BJT and MOSFET are both transistor families, but this route focuses on MOSFETs because modern digital CMOS logic is MOSFET-based.
BJT is still useful as a contrast.
BJT First Model
BJT stands for bipolar junction transistor.
Its three terminals are:
- base
- collector
- emitter
In a simplified view, a small base current helps control a larger collector-emitter current.
That makes BJT commonly introduced as current-controlled.
MOSFET First Model
MOSFET stands for metal-oxide-semiconductor field-effect transistor.
Its main terminals are:
- gate
- source
- drain
- body
In a simplified view, gate voltage controls whether a channel exists between source and drain.
That makes MOSFET commonly introduced as voltage-controlled.
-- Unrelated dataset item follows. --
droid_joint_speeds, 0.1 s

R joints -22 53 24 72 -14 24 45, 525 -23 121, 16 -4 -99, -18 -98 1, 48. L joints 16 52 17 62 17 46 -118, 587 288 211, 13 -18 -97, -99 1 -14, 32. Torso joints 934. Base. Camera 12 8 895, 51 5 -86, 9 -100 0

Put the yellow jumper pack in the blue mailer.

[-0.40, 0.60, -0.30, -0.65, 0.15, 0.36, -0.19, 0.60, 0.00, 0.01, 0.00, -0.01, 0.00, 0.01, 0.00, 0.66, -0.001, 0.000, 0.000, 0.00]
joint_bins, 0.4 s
Why the Distinction Matters
For a developer trying to understand digital hardware, the MOSFET path is the direct one:
- MOSFET gate voltage controls a channel
- NMOS and PMOS behave as complementary switches
- CMOS gates use pull-up and pull-down networks
- output voltages become logical states
BJT logic exists historically and in some specialized contexts, but it is not the main physical path to modern CMOS processors and memory.
Boundary
“Current-controlled” and “voltage-controlled” are first mental models, not full device physics.
The durable distinction is:
BJT helps show that transistor families differ. MOSFET is the central device for the CMOS digital logic path this route follows.